One thing I often have quite heated debates with other poets about is to what extent poems should be “true”. There seems to be a widespread feeling, especially in the spoken word community, that it is deceitful and manipulative to represent someone else’s experience, or a made-up story, as your own experience (although, having said that, there is a much greater tolerance for fictional personae in comedy than there is in “serious” poetry). I am broadly in sympathy with that feeling (with some qualifications – see below). But I also know some people who dislike it when spoken word artists present other people’s stories onstage, even when they clearly do so in the third person, and thus do not even attempt to pretend the experience they are narrating is their own. That, to me, raises fundamental questions about what poetry is for.
I would like to emphasise that everything I say onstage in the first person is more or less true, unless it is fairly transparently fantastic or metaphorical (e.g. I credit audiences of The Gingerbread House with enough intelligence to work out for themselves that I have never actually burned a child alive in an oven or literally built a gingerbread house. But on an emotional level, the poem is true – the persona’s feelings are mine, even though the exact events aren’t). I sometimes exaggerate things, condense several real-life events into one or alter minor details, but when I say that I was once raped by a boyfriend, and that at peak periods of mental illness I have thrown away a pair of shoes because I walked down a street with dogshit on the opposite pavement, I am telling the truth. I would never lie about shit like that or manufacture a misery memoir to win a slam.

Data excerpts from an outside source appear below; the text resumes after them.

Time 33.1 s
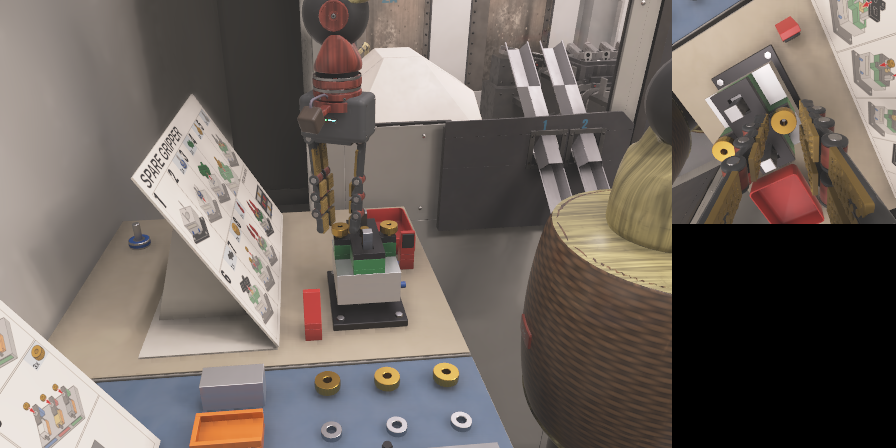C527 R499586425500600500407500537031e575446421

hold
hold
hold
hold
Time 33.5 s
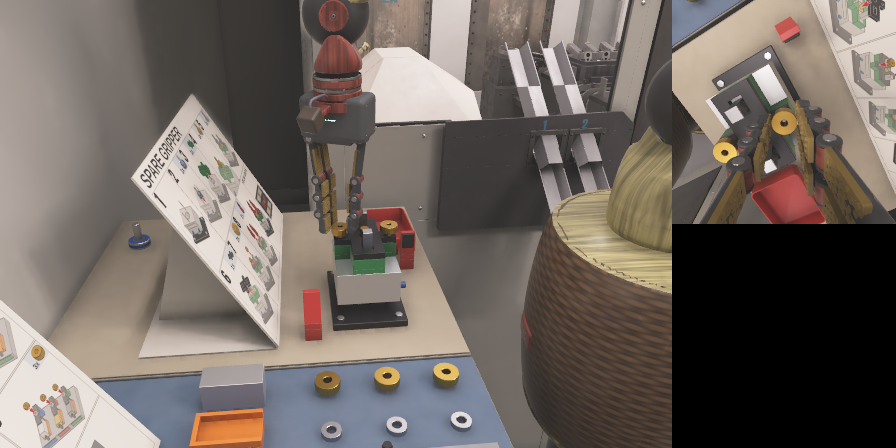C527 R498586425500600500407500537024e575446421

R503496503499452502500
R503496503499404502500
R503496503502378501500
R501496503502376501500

But I can understand why some people do. The tendency of some slam audiences to vote for the most heartrending or shocking story or the poem with the most right-on, issue-based subject matter,almost regardless of the quality of the writing, can encourage this. When I find myself (as I have, on occasions) calculatedly choosing to do my poem about being raped as a slam piece, “because that’s the kind of material that plays well with slam audiences”, even though the poem is absolutely true, and performing it has been enormously therapeutic for me, it does make me feel there is something wrong with this aspect of slam culture. I think it’s true that a poem that contains a nugget of the poet him- or herself often has more power than a poem that gives an external perspective on someone else’s experience. I also think it’s right to acknowledge and reward the fact that someone has been brave enough to share a harrowing experience. But, ultimately, I believe that poetry should be judged on the quality of the writing and the performance, not on who has the most impressive sob story. If audiences are demanding to vicariously experience mental breakdowns, social deprivation and substance abuse, I can’t entirely blame poets who feel they have to provide the audience with what they want, whether it’s true or not.

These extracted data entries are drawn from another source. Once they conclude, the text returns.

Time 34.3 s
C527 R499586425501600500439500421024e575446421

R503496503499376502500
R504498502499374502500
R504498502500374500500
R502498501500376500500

I know that page poetry often goes too far in the opposite direction – that “confessional” poems are often discouraged in favour of the cerebral and detached. While it’s true that the urge to use poetry as therapy, to prioritise getting your feelings and experiences down on paper over the choice of language in which you couch them, can sometimes lead to truly terrible poetry, I think contemporary page poetry often runs too scared of raw emotion and it is one of the things which is driving the young towards spoken word instead.
Nevertheless, if a poem, and/or the way in which it is performed, has the power to move an audience, does it matter whether it is “true” or not? What is being judged? The quality of the art or the poet’s personal morals? Is honesty what poetry is for? After all, they don’t call being economical with the truth “prosaic licence”.